I had my books out for final studies when the doorbell rang. Since my mother was out and my brother up at college, I went and answered the door. I couldn't contain the surprise on my face to see my two best friends smiling broadly at me with sleepover stuff under their arms.

"Hey guys, what's up," I said while leaning against the doorway.

"You've been ignoring us," Violet said boldly.

I opened my mouth to rebut but she held up her hand, "Don't deny it; it's irreverent now. However, we feel like a sleepover will help break your gloomy mode."

I leaned against the door. I was half tempted to shut the door and say I was busy, studying or whatever, but I realized I truly did miss hanging out with them and I was in fact not really happy being alone.

I smiled broadly, "Come in."

********

The decision to allow them to stay was a good idea.

We ended up having a fantastic time. We talked, laughed, cried happy tears and just did crazy things. I felt like a scene from a movie- it just felt so happy and unreal.

They helped me forget about everything for a while and enjoy life.

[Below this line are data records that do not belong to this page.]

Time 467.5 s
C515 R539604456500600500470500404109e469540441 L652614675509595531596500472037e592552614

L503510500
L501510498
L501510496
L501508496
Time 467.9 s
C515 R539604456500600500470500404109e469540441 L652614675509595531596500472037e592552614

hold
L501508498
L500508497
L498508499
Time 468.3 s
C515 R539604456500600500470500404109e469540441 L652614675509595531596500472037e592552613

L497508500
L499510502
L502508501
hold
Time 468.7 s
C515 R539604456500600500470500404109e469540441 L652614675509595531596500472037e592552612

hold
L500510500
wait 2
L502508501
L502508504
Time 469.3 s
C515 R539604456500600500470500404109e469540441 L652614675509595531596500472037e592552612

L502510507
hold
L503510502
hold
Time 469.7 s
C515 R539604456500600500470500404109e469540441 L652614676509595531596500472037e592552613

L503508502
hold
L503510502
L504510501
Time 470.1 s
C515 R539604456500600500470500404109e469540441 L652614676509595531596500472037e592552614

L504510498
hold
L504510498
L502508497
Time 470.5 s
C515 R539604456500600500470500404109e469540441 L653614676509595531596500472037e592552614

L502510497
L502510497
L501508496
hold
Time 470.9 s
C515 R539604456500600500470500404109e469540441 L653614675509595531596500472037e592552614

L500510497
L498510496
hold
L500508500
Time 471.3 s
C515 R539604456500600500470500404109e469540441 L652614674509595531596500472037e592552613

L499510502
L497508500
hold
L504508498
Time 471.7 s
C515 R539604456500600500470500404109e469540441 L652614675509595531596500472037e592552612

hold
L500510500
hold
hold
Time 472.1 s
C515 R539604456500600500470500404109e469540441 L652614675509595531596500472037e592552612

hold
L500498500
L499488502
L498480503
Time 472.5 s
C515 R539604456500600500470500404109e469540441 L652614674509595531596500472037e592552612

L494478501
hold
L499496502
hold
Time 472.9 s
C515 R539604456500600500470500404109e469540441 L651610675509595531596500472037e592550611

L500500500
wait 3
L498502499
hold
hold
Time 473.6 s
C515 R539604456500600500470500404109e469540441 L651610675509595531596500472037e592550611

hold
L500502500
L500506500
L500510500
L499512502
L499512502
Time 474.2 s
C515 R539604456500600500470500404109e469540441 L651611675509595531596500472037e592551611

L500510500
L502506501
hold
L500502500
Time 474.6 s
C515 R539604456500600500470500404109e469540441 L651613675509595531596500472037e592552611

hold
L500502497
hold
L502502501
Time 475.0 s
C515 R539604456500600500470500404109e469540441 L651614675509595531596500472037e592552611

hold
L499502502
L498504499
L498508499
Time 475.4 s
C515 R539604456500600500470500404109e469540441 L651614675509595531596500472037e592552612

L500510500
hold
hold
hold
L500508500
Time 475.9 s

But then after enjoying being each other, the girls decided that they wanted to know what was up. So I ended up telling them what was bothering me: a certain brown-eyed boy.

I glanced at the two of them curled, asleep on the ground. Violet's snores filling the room while Sarah quietly inhaled and exhaled matching her sisters snoring.

They both listened intently to every word that came out of my mouth and it took a couple seconds before Sarah finally spoke. Her advice ran through my mind and it still lingers there, keeping me wake.